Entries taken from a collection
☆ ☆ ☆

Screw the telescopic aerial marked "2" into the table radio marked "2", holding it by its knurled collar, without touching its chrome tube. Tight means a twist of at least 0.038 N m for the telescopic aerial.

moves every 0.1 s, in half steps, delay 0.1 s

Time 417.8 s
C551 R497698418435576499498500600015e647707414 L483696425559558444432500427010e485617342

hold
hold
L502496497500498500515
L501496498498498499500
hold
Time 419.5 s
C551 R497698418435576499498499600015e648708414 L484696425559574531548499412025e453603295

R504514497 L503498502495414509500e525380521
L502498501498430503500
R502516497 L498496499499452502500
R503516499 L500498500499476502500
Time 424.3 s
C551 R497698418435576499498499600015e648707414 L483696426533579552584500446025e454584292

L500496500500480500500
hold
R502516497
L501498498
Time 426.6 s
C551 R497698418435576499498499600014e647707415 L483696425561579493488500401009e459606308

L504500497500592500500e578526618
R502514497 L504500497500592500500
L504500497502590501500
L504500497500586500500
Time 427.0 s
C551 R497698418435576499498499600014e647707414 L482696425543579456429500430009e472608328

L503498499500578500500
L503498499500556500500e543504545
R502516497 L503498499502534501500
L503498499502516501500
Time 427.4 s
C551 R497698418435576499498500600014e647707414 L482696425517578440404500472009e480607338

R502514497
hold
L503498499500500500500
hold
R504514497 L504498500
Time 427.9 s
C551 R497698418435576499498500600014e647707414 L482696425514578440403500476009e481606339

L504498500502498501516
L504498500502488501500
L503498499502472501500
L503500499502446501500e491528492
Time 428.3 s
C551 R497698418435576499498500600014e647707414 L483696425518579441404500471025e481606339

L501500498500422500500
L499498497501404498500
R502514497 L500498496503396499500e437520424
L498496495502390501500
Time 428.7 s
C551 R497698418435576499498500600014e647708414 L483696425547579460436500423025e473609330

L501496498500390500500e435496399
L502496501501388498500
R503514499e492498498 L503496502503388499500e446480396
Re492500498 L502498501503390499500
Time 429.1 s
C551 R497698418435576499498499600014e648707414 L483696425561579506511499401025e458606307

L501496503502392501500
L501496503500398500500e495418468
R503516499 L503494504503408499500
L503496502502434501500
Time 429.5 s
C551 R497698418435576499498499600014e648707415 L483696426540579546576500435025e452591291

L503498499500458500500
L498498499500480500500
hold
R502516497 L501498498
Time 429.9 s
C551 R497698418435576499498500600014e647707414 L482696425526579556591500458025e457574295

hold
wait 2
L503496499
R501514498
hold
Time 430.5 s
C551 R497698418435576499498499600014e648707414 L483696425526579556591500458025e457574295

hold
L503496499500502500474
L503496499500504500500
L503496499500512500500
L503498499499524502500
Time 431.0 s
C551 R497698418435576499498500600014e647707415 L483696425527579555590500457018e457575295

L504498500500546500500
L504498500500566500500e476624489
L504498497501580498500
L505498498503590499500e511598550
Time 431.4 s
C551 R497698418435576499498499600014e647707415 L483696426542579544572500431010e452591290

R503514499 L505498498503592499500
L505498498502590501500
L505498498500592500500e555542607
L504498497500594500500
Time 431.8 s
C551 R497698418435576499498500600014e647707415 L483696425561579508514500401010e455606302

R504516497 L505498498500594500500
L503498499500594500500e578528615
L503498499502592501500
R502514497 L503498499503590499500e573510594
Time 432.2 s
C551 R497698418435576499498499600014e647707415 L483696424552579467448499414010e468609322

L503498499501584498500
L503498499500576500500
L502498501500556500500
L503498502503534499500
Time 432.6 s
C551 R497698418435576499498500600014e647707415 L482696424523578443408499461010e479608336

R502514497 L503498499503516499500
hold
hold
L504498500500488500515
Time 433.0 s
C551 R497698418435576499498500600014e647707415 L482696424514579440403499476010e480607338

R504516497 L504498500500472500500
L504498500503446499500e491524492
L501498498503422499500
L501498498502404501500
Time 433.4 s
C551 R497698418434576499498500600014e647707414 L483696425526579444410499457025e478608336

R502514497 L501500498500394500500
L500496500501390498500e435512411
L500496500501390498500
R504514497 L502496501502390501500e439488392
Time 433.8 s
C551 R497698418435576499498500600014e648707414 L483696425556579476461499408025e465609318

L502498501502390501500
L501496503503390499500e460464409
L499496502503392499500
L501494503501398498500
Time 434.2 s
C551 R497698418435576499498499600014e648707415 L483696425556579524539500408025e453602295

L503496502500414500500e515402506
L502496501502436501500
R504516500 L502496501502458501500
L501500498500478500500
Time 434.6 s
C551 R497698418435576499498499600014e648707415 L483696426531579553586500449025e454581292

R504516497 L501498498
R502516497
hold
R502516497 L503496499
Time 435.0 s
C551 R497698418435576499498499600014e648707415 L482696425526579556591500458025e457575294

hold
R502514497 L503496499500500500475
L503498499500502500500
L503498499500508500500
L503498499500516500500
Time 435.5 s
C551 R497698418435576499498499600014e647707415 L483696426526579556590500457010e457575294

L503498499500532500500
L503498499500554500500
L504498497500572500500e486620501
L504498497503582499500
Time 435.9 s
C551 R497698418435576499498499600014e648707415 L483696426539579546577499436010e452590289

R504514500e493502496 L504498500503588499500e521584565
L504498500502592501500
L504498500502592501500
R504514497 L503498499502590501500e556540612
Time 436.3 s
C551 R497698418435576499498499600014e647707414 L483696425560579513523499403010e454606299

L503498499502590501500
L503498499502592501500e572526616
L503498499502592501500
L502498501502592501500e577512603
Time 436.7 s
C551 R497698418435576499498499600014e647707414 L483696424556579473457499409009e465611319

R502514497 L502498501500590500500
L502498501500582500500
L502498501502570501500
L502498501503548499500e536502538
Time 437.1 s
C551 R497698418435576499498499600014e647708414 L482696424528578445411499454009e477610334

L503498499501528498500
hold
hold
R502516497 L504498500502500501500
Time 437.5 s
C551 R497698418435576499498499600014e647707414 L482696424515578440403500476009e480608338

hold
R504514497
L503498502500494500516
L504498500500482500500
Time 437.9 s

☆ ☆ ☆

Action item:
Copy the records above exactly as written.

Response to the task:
Screw the telescopic aerial marked "2" into the table radio marked "2", holding it by its knurled collar, without touching its chrome tube. Tight means a twist of at least 0.038 N m for the telescopic aerial.

moves every 0.1 s, in half steps, delay 0.1 s

Time 417.8 s
C551 R497698418435576499498500600015e647707414 L483696425559558444432500427010e485617342

hold
hold
L502496497500498500515
L501496498498498499500
hold
Time 419.5 s
C551 R497698418435576499498499600015e648708414 L484696425559574531548499412025e453603295

R504514497 L503498502495414509500e525380521
L502498501498430503500
R502516497 L498496499499452502500
R503516499 L500498500499476502500
Time 424.3 s
C551 R497698418435576499498499600015e648707414 L483696426533579552584500446025e454584292

L500496500500480500500
hold
R502516497
L501498498
Time 426.6 s
C551 R497698418435576499498499600014e647707415 L483696425561579493488500401009e459606308

L504500497500592500500e578526618
R502514497 L504500497500592500500
L504500497502590501500
L504500497500586500500
Time 427.0 s
C551 R497698418435576499498499600014e647707414 L482696425543579456429500430009e472608328

L503498499500578500500
L503498499500556500500e543504545
R502516497 L503498499502534501500
L503498499502516501500
Time 427.4 s
C551 R497698418435576499498500600014e647707414 L482696425517578440404500472009e480607338

R502514497
hold
L503498499500500500500
hold
R504514497 L504498500
Time 427.9 s
C551 R497698418435576499498500600014e647707414 L482696425514578440403500476009e481606339

L504498500502498501516
L504498500502488501500
L503498499502472501500
L503500499502446501500e491528492
Time 428.3 s
C551 R497698418435576499498500600014e647707414 L483696425518579441404500471025e481606339

L501500498500422500500
L499498497501404498500
R502514497 L500498496503396499500e437520424
L498496495502390501500
Time 428.7 s
C551 R497698418435576499498500600014e647708414 L483696425547579460436500423025e473609330

L501496498500390500500e435496399
L502496501501388498500
R503514499e492498498 L503496502503388499500e446480396
Re492500498 L502498501503390499500
Time 429.1 s
C551 R497698418435576499498499600014e648707414 L483696425561579506511499401025e458606307

L501496503502392501500
L501496503500398500500e495418468
R503516499 L503494504503408499500
L503496502502434501500
Time 429.5 s
C551 R497698418435576499498499600014e648707415 L483696426540579546576500435025e452591291

L503498499500458500500
L498498499500480500500
hold
R502516497 L501498498
Time 429.9 s
C551 R497698418435576499498500600014e647707414 L482696425526579556591500458025e457574295

hold
wait 2
L503496499
R501514498
hold
Time 430.5 s
C551 R497698418435576499498499600014e648707414 L483696425526579556591500458025e457574295

hold
L503496499500502500474
L503496499500504500500
L503496499500512500500
L503498499499524502500
Time 431.0 s
C551 R497698418435576499498500600014e647707415 L483696425527579555590500457018e457575295

L504498500500546500500
L504498500500566500500e476624489
L504498497501580498500
L505498498503590499500e511598550
Time 431.4 s
C551 R497698418435576499498499600014e647707415 L483696426542579544572500431010e452591290

R503514499 L505498498503592499500
L505498498502590501500
L505498498500592500500e555542607
L504498497500594500500
Time 431.8 s
C551 R497698418435576499498500600014e647707415 L483696425561579508514500401010e455606302

R504516497 L505498498500594500500
L503498499500594500500e578528615
L503498499502592501500
R502514497 L503498499503590499500e573510594
Time 432.2 s
C551 R497698418435576499498499600014e647707415 L483696424552579467448499414010e468609322

L503498499501584498500
L503498499500576500500
L502498501500556500500
L503498502503534499500
Time 432.6 s
C551 R497698418435576499498500600014e647707415 L482696424523578443408499461010e479608336

R502514497 L503498499503516499500
hold
hold
L504498500500488500515
Time 433.0 s
C551 R497698418435576499498500600014e647707415 L482696424514579440403499476010e480607338

R504516497 L504498500500472500500
L504498500503446499500e491524492
L501498498503422499500
L501498498502404501500
Time 433.4 s
C551 R497698418434576499498500600014e647707414 L483696425526579444410499457025e478608336

R502514497 L501500498500394500500
L500496500501390498500e435512411
L500496500501390498500
R504514497 L502496501502390501500e439488392
Time 433.8 s
C551 R497698418435576499498500600014e648707414 L483696425556579476461499408025e465609318

L502498501502390501500
L501496503503390499500e460464409
L499496502503392499500
L501494503501398498500
Time 434.2 s
C551 R497698418435576499498499600014e648707415 L483696425556579524539500408025e453602295

L503496502500414500500e515402506
L502496501502436501500
R504516500 L502496501502458501500
L501500498500478500500
Time 434.6 s
C551 R497698418435576499498499600014e648707415 L483696426531579553586500449025e454581292

R504516497 L501498498
R502516497
hold
R502516497 L503496499
Time 435.0 s
C551 R497698418435576499498499600014e648707415 L482696425526579556591500458025e457575294

hold
R502514497 L503496499500500500475
L503498499500502500500
L503498499500508500500
L503498499500516500500
Time 435.5 s
C551 R497698418435576499498499600014e647707415 L483696426526579556590500457010e457575294

L503498499500532500500
L503498499500554500500
L504498497500572500500e486620501
L504498497503582499500
Time 435.9 s
C551 R497698418435576499498499600014e648707415 L483696426539579546577499436010e452590289

R504514500e493502496 L504498500503588499500e521584565
L504498500502592501500
L504498500502592501500
R504514497 L503498499502590501500e556540612
Time 436.3 s
C551 R497698418435576499498499600014e647707414 L483696425560579513523499403010e454606299

L503498499502590501500
L503498499502592501500e572526616
L503498499502592501500
L502498501502592501500e577512603
Time 436.7 s
C551 R497698418435576499498499600014e647707414 L483696424556579473457499409009e465611319

R502514497 L502498501500590500500
L502498501500582500500
L502498501502570501500
L502498501503548499500e536502538
Time 437.1 s
C551 R497698418435576499498499600014e647708414 L482696424528578445411499454009e477610334

L503498499501528498500
hold
hold
R502516497 L504498500502500501500
Time 437.5 s
C551 R497698418435576499498499600014e647707414 L482696424515578440403500476009e480608338

hold
R504514497
L503498502500494500516
L504498500500482500500
Time 437.9 s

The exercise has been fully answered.